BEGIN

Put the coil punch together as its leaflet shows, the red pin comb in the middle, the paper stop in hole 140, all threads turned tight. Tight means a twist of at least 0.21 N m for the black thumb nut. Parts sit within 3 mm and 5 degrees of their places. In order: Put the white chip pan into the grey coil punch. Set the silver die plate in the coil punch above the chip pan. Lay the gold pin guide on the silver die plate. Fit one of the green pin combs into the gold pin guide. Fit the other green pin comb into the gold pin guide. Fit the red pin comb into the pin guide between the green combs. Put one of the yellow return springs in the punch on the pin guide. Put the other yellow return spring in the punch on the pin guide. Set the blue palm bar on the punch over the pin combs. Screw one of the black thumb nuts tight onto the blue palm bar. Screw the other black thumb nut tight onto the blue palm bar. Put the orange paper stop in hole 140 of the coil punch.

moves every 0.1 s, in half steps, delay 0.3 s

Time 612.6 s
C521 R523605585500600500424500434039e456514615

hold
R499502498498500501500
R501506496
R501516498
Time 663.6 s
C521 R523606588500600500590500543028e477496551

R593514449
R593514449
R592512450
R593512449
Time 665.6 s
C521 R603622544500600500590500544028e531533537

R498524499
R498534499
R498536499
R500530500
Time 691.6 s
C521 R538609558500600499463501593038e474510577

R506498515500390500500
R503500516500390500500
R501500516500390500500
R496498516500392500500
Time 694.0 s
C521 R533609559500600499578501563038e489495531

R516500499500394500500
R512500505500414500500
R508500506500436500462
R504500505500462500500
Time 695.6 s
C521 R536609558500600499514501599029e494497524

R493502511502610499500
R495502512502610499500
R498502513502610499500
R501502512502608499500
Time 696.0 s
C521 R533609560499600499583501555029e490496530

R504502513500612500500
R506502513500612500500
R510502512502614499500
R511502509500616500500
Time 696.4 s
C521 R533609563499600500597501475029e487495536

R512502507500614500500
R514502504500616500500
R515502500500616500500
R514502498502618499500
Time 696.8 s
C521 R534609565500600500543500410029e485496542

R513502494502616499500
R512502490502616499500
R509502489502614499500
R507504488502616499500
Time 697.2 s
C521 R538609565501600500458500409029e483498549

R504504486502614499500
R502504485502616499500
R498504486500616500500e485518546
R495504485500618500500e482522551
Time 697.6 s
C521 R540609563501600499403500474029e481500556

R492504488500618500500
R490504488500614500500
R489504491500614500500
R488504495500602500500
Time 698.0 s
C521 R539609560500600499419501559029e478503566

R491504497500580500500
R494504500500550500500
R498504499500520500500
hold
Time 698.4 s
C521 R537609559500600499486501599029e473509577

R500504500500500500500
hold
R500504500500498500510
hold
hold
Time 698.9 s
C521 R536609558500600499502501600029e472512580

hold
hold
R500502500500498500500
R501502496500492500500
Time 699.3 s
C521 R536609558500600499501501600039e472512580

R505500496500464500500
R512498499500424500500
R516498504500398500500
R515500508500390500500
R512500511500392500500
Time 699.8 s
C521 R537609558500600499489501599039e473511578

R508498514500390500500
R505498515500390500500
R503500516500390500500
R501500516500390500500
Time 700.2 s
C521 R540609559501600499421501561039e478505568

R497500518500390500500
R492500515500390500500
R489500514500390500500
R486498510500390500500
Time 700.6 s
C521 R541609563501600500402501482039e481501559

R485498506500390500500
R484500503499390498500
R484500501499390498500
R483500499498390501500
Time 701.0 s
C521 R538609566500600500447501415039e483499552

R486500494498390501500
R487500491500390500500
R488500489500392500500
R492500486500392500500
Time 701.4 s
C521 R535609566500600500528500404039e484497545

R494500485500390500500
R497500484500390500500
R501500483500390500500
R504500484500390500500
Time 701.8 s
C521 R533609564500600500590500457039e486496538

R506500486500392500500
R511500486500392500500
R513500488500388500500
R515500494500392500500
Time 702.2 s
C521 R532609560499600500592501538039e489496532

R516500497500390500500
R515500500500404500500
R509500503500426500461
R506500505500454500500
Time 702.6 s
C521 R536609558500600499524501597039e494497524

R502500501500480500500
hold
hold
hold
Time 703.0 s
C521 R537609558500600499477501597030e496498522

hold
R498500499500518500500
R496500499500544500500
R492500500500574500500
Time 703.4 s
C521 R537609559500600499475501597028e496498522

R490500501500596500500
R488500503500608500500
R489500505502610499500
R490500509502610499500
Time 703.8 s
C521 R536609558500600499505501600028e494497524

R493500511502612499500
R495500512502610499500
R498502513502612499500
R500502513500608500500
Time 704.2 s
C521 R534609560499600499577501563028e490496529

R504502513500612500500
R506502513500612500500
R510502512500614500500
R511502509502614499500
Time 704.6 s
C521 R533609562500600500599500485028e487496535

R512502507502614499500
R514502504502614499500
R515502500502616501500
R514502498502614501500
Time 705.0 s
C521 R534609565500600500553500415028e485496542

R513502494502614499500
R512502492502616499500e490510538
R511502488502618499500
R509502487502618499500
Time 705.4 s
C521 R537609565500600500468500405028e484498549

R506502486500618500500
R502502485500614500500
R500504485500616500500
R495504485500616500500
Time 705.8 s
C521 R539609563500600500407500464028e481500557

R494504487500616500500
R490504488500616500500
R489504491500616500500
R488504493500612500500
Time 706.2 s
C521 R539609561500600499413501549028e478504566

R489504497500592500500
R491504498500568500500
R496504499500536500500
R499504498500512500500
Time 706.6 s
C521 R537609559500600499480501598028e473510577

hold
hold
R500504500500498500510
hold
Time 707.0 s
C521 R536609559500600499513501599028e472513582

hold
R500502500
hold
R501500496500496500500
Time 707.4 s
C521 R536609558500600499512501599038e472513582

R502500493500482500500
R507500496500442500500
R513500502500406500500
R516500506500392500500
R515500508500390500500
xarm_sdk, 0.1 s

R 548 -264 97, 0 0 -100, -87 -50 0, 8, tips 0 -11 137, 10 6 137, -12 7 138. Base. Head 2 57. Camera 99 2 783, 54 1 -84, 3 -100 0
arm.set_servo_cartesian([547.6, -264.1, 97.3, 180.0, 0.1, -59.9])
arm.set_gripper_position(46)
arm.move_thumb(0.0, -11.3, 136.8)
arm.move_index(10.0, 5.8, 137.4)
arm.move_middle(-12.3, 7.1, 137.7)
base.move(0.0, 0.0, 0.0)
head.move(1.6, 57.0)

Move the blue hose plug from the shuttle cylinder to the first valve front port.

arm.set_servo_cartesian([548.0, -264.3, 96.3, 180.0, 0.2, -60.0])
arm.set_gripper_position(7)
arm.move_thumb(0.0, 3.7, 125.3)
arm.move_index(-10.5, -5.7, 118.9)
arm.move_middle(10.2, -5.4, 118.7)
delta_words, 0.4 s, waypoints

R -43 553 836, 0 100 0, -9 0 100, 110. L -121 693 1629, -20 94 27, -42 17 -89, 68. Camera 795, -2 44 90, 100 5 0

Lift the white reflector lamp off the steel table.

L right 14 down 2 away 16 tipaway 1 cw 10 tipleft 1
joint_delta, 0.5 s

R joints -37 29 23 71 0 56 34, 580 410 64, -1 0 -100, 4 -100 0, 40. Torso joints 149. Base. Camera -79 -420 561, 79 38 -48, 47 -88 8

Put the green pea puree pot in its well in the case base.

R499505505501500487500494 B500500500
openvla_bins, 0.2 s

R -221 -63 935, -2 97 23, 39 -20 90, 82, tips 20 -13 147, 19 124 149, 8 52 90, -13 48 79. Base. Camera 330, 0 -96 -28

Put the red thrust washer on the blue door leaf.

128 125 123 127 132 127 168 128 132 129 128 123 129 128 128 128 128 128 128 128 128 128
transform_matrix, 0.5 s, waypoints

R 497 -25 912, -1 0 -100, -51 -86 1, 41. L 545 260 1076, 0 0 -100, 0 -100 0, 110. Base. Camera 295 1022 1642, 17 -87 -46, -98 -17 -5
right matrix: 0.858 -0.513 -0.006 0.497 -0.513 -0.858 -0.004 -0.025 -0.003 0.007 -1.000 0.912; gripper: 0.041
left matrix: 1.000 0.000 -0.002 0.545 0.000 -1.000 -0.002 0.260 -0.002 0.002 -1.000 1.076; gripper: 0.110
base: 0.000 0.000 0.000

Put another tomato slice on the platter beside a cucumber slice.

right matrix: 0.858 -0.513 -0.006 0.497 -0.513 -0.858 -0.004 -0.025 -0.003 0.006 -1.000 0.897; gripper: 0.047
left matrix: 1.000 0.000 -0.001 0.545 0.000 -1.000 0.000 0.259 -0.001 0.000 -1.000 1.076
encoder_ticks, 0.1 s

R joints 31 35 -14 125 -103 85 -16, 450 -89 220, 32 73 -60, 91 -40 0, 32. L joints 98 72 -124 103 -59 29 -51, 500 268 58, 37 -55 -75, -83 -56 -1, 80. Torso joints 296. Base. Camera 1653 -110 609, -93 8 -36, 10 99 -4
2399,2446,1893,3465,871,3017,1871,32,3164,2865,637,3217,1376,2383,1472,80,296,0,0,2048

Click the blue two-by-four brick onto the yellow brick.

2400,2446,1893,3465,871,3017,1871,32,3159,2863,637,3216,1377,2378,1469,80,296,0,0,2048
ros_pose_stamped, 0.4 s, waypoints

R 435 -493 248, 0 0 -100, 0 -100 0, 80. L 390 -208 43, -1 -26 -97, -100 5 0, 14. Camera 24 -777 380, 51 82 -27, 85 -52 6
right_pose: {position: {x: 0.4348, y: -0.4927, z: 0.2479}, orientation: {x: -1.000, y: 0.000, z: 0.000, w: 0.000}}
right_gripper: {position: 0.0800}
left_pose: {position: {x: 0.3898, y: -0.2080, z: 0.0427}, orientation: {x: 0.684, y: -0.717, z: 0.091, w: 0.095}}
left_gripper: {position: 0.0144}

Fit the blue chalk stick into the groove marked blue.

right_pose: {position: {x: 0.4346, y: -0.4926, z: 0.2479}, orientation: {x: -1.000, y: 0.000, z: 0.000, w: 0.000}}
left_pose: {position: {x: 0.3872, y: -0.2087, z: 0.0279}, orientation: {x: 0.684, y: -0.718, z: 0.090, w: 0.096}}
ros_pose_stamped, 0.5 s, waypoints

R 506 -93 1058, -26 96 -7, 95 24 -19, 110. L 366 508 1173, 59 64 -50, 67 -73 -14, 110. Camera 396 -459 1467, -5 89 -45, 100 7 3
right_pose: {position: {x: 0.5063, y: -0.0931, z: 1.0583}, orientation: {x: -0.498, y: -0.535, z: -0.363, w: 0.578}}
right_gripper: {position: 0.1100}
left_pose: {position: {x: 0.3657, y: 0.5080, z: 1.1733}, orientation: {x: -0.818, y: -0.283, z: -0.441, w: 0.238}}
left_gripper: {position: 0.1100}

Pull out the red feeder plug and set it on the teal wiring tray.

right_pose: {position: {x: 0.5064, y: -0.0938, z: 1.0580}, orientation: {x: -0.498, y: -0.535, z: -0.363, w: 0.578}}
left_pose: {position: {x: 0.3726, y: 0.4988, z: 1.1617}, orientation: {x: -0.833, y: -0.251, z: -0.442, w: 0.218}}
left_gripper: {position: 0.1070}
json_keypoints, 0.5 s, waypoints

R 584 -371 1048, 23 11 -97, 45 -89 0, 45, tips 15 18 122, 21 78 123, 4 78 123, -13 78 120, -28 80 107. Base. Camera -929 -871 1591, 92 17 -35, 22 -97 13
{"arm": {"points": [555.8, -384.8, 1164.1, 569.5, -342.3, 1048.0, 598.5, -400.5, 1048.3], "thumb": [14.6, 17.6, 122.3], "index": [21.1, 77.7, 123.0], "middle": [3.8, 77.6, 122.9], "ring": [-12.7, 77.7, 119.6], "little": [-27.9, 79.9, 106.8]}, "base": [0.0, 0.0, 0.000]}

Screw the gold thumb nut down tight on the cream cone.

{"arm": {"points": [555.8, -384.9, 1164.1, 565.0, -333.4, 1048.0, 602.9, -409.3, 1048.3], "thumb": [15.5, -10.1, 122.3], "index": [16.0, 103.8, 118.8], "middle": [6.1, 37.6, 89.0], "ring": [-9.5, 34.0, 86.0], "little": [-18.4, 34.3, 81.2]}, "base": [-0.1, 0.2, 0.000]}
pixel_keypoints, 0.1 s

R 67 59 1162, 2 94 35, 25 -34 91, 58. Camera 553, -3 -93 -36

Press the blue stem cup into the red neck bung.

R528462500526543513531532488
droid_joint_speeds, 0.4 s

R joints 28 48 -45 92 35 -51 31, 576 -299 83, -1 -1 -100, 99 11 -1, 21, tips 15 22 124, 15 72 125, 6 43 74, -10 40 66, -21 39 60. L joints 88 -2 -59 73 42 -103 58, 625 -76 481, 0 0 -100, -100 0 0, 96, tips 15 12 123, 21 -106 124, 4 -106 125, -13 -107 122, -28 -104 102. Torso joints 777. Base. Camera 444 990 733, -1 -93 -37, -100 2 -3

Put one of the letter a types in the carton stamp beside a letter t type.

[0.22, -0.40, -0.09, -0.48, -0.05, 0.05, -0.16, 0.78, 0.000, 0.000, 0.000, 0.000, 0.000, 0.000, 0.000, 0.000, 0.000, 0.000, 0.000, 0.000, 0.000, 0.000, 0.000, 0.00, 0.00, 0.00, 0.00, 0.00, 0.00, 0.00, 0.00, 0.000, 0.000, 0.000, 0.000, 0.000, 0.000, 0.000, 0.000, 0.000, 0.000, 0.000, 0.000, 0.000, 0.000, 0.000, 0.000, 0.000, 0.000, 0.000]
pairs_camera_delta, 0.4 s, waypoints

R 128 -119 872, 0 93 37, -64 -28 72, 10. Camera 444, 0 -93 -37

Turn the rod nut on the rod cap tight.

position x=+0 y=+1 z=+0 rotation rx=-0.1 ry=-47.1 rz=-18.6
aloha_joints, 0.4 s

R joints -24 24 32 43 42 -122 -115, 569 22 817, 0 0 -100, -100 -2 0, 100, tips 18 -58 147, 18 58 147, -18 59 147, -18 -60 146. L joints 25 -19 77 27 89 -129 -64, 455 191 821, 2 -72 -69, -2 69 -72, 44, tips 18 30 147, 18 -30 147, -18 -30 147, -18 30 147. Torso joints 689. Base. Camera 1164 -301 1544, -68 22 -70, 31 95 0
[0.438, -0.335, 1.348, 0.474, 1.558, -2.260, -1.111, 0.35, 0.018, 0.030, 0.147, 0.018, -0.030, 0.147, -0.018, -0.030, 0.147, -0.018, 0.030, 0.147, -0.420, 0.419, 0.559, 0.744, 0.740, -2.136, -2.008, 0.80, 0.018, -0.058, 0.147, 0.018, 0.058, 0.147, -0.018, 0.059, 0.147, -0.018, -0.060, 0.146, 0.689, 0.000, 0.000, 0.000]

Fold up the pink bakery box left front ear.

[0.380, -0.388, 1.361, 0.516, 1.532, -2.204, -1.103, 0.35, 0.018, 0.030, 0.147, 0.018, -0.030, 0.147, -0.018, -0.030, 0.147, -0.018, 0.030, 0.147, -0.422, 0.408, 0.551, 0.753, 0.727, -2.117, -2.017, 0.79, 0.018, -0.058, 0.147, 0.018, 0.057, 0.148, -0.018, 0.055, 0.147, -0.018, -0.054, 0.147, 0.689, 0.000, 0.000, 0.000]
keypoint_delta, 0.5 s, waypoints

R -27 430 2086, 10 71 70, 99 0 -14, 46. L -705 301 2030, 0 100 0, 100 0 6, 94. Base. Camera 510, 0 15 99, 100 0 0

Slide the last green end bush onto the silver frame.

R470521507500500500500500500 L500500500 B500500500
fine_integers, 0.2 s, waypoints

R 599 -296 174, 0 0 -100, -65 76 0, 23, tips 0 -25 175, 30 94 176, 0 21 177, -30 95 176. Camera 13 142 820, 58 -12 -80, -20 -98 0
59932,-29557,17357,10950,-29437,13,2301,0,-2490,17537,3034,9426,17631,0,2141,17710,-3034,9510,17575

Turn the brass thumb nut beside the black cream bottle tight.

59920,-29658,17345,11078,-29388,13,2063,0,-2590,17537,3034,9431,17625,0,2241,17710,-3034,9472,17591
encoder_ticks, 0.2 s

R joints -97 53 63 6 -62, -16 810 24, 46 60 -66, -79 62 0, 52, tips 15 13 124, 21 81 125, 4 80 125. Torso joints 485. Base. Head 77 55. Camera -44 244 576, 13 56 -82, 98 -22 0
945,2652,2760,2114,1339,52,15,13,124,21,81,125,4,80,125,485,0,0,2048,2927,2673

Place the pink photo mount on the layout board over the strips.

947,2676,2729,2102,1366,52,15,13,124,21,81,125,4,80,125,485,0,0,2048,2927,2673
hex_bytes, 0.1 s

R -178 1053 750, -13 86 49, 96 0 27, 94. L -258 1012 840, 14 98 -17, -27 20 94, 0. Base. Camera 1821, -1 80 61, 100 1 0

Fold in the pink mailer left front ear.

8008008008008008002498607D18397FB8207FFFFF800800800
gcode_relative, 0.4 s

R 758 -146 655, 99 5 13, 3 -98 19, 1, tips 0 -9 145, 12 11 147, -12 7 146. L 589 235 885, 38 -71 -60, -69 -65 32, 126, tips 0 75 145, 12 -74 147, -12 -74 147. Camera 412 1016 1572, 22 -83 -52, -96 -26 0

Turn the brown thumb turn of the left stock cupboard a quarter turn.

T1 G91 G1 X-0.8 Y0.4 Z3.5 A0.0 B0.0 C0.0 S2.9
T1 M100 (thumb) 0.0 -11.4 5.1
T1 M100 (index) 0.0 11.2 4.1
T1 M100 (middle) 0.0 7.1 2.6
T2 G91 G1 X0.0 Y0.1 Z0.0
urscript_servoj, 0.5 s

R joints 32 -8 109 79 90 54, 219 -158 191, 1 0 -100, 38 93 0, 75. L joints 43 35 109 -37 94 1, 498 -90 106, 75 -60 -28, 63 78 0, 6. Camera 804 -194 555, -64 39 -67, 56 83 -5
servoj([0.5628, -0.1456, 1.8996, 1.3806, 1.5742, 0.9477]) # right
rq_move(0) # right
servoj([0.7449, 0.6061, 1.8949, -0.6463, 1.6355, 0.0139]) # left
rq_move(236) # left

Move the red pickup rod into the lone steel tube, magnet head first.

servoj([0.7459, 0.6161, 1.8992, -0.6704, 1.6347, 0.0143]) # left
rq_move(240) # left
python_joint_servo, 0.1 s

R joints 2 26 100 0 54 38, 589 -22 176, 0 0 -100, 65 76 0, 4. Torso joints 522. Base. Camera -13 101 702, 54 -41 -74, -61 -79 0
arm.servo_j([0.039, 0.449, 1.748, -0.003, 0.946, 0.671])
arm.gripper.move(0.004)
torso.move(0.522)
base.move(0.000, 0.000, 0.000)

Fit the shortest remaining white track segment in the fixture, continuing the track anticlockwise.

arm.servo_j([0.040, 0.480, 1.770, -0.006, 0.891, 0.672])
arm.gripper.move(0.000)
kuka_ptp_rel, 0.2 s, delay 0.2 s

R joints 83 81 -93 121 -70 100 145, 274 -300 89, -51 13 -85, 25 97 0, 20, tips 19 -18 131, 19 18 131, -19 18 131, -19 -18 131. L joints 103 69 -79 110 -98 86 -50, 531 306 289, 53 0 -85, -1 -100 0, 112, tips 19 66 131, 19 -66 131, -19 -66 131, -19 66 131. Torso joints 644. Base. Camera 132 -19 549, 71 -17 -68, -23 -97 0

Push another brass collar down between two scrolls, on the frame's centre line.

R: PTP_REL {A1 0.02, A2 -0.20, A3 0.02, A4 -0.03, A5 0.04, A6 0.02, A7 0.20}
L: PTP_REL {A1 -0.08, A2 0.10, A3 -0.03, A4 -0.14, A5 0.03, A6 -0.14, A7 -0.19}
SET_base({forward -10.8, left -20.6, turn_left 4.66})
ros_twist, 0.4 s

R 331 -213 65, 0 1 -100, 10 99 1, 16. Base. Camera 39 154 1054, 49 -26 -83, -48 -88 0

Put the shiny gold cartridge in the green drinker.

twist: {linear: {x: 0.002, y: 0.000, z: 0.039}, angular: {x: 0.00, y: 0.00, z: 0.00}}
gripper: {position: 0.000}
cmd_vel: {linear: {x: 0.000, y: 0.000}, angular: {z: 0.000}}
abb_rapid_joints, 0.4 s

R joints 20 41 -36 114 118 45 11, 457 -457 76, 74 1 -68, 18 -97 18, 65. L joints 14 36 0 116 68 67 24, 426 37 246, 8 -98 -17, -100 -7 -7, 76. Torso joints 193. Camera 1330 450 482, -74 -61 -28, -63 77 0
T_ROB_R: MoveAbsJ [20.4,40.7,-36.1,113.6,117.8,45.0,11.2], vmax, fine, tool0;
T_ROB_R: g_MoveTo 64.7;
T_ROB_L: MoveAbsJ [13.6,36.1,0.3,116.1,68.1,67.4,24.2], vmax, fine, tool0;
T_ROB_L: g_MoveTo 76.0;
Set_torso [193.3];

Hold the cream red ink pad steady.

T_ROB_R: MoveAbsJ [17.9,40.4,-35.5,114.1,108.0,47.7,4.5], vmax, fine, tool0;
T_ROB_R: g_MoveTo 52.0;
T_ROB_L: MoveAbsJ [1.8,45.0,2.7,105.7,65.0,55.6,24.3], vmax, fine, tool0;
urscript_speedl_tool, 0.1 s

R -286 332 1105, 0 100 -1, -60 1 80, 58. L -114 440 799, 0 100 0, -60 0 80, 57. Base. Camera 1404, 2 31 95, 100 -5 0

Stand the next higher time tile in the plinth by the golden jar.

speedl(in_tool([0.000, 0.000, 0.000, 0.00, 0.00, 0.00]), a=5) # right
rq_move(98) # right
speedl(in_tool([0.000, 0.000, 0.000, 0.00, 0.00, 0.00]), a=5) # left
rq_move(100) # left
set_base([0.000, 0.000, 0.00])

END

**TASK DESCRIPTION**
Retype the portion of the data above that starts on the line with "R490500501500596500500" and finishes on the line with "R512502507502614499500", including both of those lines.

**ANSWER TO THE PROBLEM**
R490500501500596500500
R488500503500608500500
R489500505502610499500
R490500509502610499500
Time 703.8 s
C521 R536609558500600499505501600028e494497524

R493500511502612499500
R495500512502610499500
R498502513502612499500
R500502513500608500500
Time 704.2 s
C521 R534609560499600499577501563028e490496529

R504502513500612500500
R506502513500612500500
R510502512500614500500
R511502509502614499500
Time 704.6 s
C521 R533609562500600500599500485028e487496535

R512502507502614499500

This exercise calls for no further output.